I have to confess, I’ve never read any Milton.
He eventually lost his sight. One of my favorite sonnets in the world is by him. It begins with, “When I consider how my light is spent.” A thing that I love about it is you can tell exactly where the volta is because the sentence structure changes. It’s heavily enjambed and then suddenly becomes end-stopped in a really compelling and emotional way.
What are you interested in exploring in your own poetry right now? Are there new dimensions to this interplay of media and form that we’re talking about that are intriguing you?
Absolutely. I’m working on this hybrid project about ekphrasis and visual art. I have these things I’ve been calling prose poems, for lack of a better word, that are poems slash art criticism slash art writing. I’m interested in the boundaries of that and how that can exist within the context of prose, including prose poems. I’m in an experimental and generative space right now. If it’s something I haven’t tried before, I run headlong to it.
Order This Elegance and read more of Austin’s work here.
Lightning round
Favorite books right now?
I have a galley of a friend’s essay collection—I Have This Thing for Flowers by Alysia Li Ying Sawchyn. It’s an essay collection about her life through the mode of flowers. That’s been really beautiful to read.
I’ve been reading Plainwater by Anne Carson and thinking about hybrid forms.
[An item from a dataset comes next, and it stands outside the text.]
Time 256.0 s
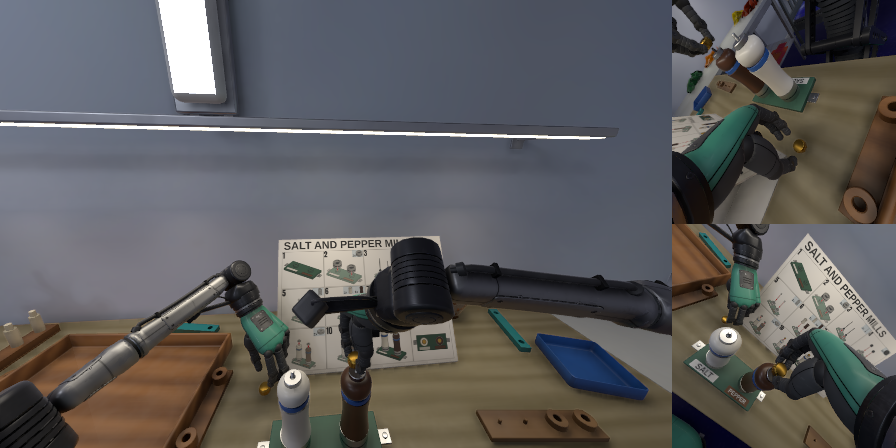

A book I read a few months ago but is still on my mind is Jazz by Toni Morrison. I hadn’t read it before, and it was just a thrill. It’s such a fun and messy novel in a really compelling way, while also being in that Morrisonian way profoundly rich and engaging about the complexity of Black life. That book is incredible. Read Jazz if you haven’t read Jazz.
Current obsessions?
My obsessions are sort of the same as they always are: paintings, movies. I live in Chicago and have a membership at the Art Institute, so I’m always down there looking at paintings.
Chicago is such a great movie town. I’ve been watching a lot of Joan Crawford movies and Akira Kurosawa. I watched Seven Samurai and Throne of Blood last week, which are incredible. Throne of Blood really is one of the best Shakespeare adaptations ever, and Toshiro Mifune is such a hot actor. It’s always great looking at him on the screen.
Best new movie?
I still need to see Mother Mary. I’ve been following news about Cannes. There’s an adaptation of Mrs. Dalloway with an all-Black cast that’s set in West Africa, and I’m excited to see that. I’ve heard the first reviews of it are really positive. That’s exactly what I need in my life right now.
Best writing advice that you’ve received?
It’s not reinventing the wheel, but just reading widely and deeply. I’ve been thinking about that a lot lately, in terms of where I’m at creatively and trying to sink my teeth back into books in a real, concerted way. If you’re a fiction writer, read poetry and fiction and read comic books and magazines and science texts—whatever texts enrich your life. It’s important to refill the well and get back to the page, and get back to the word.